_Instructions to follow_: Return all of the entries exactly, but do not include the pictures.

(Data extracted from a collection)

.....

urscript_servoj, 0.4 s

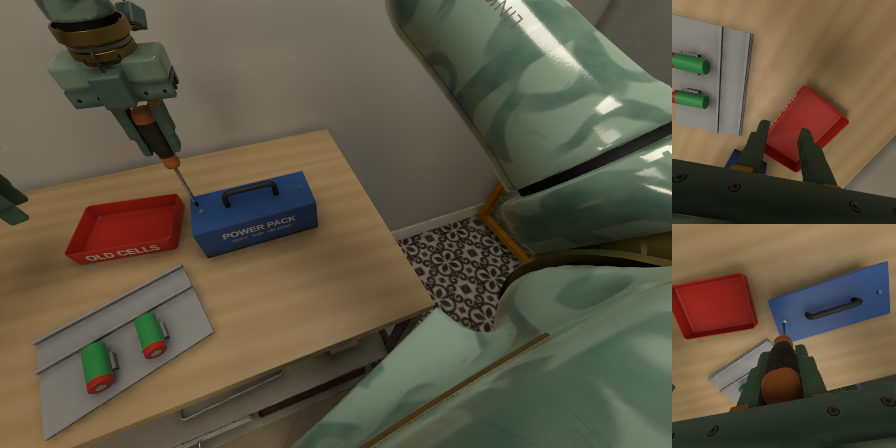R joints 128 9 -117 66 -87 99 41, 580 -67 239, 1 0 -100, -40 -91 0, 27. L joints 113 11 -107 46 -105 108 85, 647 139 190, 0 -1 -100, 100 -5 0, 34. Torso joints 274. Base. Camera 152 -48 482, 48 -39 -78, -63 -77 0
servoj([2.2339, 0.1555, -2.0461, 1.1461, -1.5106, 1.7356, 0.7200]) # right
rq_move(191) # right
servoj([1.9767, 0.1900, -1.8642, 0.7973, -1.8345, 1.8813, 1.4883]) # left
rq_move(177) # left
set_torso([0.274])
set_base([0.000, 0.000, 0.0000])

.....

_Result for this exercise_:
urscript_servoj, 0.4 s

R joints 128 9 -117 66 -87 99 41, 580 -67 239, 1 0 -100, -40 -91 0, 27. L joints 113 11 -107 46 -105 108 85, 647 139 190, 0 -1 -100, 100 -5 0, 34. Torso joints 274. Base. Camera 152 -48 482, 48 -39 -78, -63 -77 0
servoj([2.2339, 0.1555, -2.0461, 1.1461, -1.5106, 1.7356, 0.7200]) # right
rq_move(191) # right
servoj([1.9767, 0.1900, -1.8642, 0.7973, -1.8345, 1.8813, 1.4883]) # left
rq_move(177) # left
set_torso([0.274])
set_base([0.000, 0.000, 0.0000])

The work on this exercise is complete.